Snow on land was estimated for each image using the minimum snow and ice area, i.e., the “glacier mask” described in this section. For any given time step, when the extent of snow and ice was larger than the initial glacier mask area, the additional pixels were classified as seasonal snow and output as snow on land. For the purposes of parameterizing the melt model used in Armstrong et al. (2019), any snow present on the surface of debris covered tongues was also mapped and referred to as snow or land. We performed post-classification corrections to adjust misclassified areas, which included: (a) some glacier edges misclassified as snow as a result of the mixed spectra from glacier ice and rock; (b) shadows in the accumulation areas of glaciers which have a similar spectral signature to ice and were misclassified as exposed glacier ice; and (c) bare illuminated terrain misclassified as debris covered ice. Manual corrections were applied only to the subset study areas for purposes of conducting a sensitivity analysis to manual corrections.

Misclassified areas from (a) and (c) were adjusted manually, with only minimal processing of debris cover, which was not the focus here. Shadows misclassified as ice (b) were corrected automatically by creating a negative buffer (−2,000 m) inside the full glacier ice and snow mask, i.e., “shrinking” the mask. The false snowlines located within the shrunken mask were “erased” automatically with an overlay vector operation for all dates, thus reducing the time needed for manual edits. We refer to the resulting versions over subset areas as “corrected” and the raw, full extent versions as “uncorrected.”

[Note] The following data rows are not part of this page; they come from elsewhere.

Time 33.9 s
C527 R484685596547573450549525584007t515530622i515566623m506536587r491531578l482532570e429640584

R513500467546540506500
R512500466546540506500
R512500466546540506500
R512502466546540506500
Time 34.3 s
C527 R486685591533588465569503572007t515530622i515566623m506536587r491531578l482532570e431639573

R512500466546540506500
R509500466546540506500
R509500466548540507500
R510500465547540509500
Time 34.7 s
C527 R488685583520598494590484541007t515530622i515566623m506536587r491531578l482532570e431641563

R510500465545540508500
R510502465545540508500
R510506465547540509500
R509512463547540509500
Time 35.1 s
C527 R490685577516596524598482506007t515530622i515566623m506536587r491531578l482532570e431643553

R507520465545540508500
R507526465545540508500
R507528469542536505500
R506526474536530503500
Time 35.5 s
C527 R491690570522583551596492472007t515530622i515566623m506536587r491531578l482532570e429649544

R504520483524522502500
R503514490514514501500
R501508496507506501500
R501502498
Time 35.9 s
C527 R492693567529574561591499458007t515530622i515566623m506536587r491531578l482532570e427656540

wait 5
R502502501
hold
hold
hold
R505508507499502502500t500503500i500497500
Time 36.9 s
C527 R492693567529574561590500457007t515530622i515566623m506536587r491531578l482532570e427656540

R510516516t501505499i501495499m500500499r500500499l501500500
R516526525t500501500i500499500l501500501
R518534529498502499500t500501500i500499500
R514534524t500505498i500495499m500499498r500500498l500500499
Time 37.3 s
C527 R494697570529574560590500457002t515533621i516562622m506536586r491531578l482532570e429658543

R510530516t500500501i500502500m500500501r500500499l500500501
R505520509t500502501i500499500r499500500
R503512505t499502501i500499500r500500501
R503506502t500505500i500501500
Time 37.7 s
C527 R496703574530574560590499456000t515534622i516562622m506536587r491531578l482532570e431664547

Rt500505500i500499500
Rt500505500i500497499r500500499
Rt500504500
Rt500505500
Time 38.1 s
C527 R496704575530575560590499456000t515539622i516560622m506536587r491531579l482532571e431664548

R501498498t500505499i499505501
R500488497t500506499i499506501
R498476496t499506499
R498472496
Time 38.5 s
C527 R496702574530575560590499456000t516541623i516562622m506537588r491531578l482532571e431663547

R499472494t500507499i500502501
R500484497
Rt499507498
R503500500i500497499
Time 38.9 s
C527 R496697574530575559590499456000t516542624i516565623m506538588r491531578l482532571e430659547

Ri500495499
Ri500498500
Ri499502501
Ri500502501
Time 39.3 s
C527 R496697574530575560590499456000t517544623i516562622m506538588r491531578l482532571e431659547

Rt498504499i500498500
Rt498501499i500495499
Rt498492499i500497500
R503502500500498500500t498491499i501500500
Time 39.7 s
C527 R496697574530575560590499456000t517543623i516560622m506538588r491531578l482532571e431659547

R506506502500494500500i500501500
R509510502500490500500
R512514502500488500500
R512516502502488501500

Automated Snowline Extraction: The “Buffer” Method

Snowlines were extracted in an automated way using a buffer applied to the snow and ice areas obtained from the surface partition at each time step (Figures 3A–H). Buffers have been used to extract snowline elevations in the Central Himalaya (Garg et al., 2017) or to estimate uncertainties in mapped glacier area in the Cascades (Granshaw and Fountain, 2017). While Garg et al. (2017) extracted snowlines only over the centerline of glaciers, here we estimated snowlines over the full extent of glaciers. Furthermore, while Garg et al. (2017) fixed the buffer size to 30 m around manually delineated snow areas, in this study we adapted the buffer size to the two DEMs tested (50-m buffer size for the 90-m CGIAR, and a 15-m buffer for the 30 m SRTMGL1). We performed a sensitivity analysis to the DEM and the buffer size used (section “Sensitivity Analysis”). For each time step, we intersected snow buffers to obtain a snowline interval, and then extracted elevations on a pixel-by-pixel basis from the DEM to obtain snowline elevations (Figure 3). Pixel-by-pixel SLA values are sensitive to outliers, so we estimated regional SLAs as the median elevation within the buffer interval over the full or subset image. Using the median rather than the mean accounts for non-normally distributed data in some of the months. The maximum SLA in a given year was considered the ELA for that year (Figure 3). SLAs were output automatically in tables, along with the ID of the scene and the parameters used for each run.

FIGURE 3
www.frontiersin.org

Figure 3. Intermediate products from the buffer method used in extracting the snowlines from Landsat images. Here we show an example from the Hunza: (A) false color composite (bands 6, 5, 4); (B) band 5; (C) separating ice and snow from debris covered ice; (D) separating snow on ice, clean ice, debris cover, and bare land; (E) extracting clean ice vs. snow on ice; (F) converting raster to ice and snow polygons, buffering the polygons and intersecting the polygons; (G) extracting the buffer polygon; and (H) extracting the elevation of pixels inside the buffer.

Uncertainty Estimates

Snow and ice mapping derived from remote sensing are subject to uncertainties issued from image classification techniques, mixed pixels and internal rocks, as discussed in previous studies (Racoviteanu et al., 2009; Paul et al., 2013). In this study, we used a standardized band ratio method to distinguish snow and ice from surrounding terrain, with carefully chosen thresholds. On the basis of previous studies (Paul et al., 2013), the accuracy of the glacier outlines derived from remote sensing using the automated technique is estimated as ± 1 pixel size (30 m). Multiple digitizing experiments have also found the accuracy of the automated glacier outlines to be within the variability of those obtained by manual digitization (Paul et al., 2013). Since here we only mapped the entire ice masses, and intersected them to get snowlines, we are not reporting the glacier outline accuracy directly, but we rather focus on the snowline accuracy.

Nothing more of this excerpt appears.